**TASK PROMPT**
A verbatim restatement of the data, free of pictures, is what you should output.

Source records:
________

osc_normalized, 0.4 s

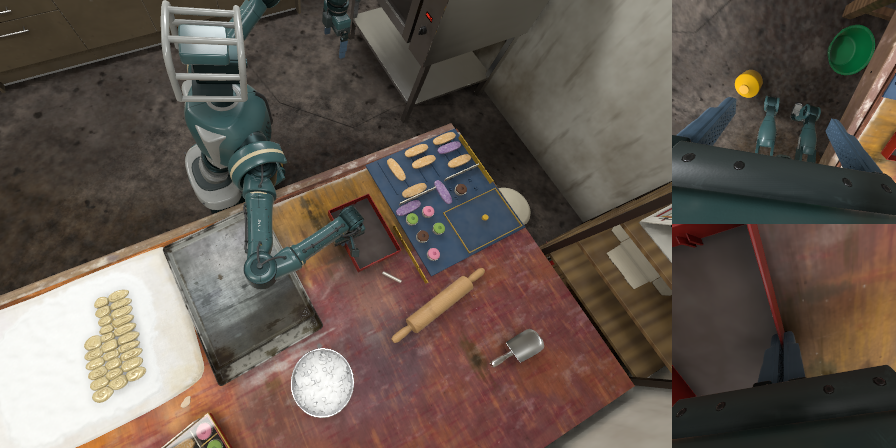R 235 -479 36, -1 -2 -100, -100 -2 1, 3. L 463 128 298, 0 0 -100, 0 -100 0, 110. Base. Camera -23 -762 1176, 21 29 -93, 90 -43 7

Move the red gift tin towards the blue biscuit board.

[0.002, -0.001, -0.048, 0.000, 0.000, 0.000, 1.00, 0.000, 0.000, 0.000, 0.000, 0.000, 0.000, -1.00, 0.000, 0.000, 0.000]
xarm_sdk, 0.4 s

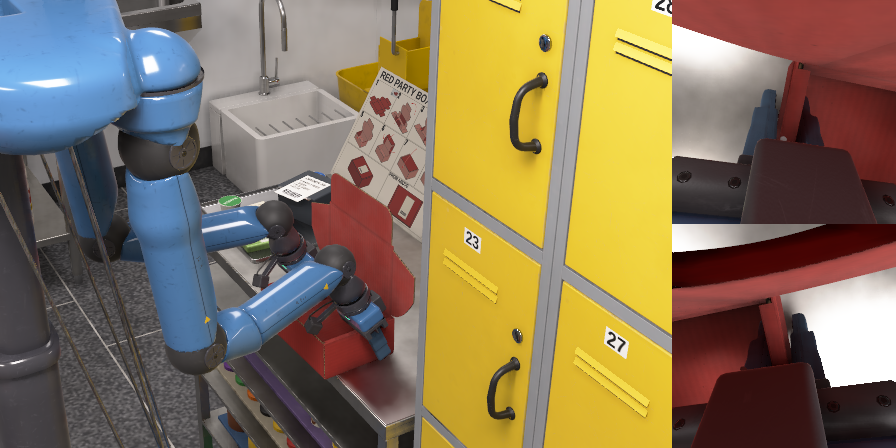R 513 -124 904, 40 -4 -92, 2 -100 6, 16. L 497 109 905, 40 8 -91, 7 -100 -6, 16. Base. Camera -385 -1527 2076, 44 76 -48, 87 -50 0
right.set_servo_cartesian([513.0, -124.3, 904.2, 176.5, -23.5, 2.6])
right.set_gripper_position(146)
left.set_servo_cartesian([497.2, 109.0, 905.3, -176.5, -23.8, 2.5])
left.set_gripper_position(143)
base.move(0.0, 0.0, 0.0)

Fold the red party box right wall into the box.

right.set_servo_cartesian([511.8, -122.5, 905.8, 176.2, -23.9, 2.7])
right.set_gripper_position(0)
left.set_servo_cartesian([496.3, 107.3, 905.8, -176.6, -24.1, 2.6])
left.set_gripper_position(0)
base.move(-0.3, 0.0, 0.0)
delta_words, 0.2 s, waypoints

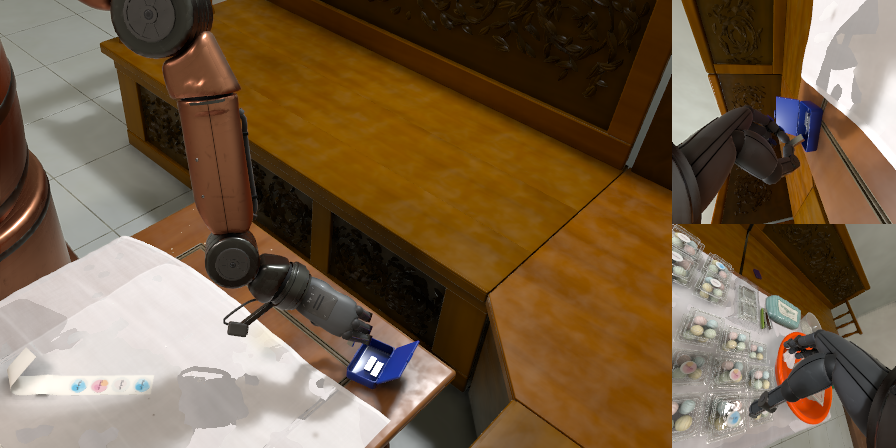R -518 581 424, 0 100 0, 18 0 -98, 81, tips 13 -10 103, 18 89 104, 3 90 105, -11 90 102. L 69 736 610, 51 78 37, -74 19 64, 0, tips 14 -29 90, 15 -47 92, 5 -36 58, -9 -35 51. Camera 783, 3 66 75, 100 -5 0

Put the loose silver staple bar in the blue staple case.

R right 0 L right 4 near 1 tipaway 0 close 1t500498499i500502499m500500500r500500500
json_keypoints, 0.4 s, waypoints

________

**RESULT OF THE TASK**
osc_normalized, 0.4 s

R 235 -479 36, -1 -2 -100, -100 -2 1, 3. L 463 128 298, 0 0 -100, 0 -100 0, 110. Base. Camera -23 -762 1176, 21 29 -93, 90 -43 7

Move the red gift tin towards the blue biscuit board.

[0.002, -0.001, -0.048, 0.000, 0.000, 0.000, 1.00, 0.000, 0.000, 0.000, 0.000, 0.000, 0.000, -1.00, 0.000, 0.000, 0.000]
xarm_sdk, 0.4 s

R 513 -124 904, 40 -4 -92, 2 -100 6, 16. L 497 109 905, 40 8 -91, 7 -100 -6, 16. Base. Camera -385 -1527 2076, 44 76 -48, 87 -50 0
right.set_servo_cartesian([513.0, -124.3, 904.2, 176.5, -23.5, 2.6])
right.set_gripper_position(146)
left.set_servo_cartesian([497.2, 109.0, 905.3, -176.5, -23.8, 2.5])
left.set_gripper_position(143)
base.move(0.0, 0.0, 0.0)

Fold the red party box right wall into the box.

right.set_servo_cartesian([511.8, -122.5, 905.8, 176.2, -23.9, 2.7])
right.set_gripper_position(0)
left.set_servo_cartesian([496.3, 107.3, 905.8, -176.6, -24.1, 2.6])
left.set_gripper_position(0)
base.move(-0.3, 0.0, 0.0)
delta_words, 0.2 s, waypoints

R -518 581 424, 0 100 0, 18 0 -98, 81, tips 13 -10 103, 18 89 104, 3 90 105, -11 90 102. L 69 736 610, 51 78 37, -74 19 64, 0, tips 14 -29 90, 15 -47 92, 5 -36 58, -9 -35 51. Camera 783, 3 66 75, 100 -5 0

Put the loose silver staple bar in the blue staple case.

R right 0 L right 4 near 1 tipaway 0 close 1t500498499i500502499m500500500r500500500
json_keypoints, 0.4 s, waypoints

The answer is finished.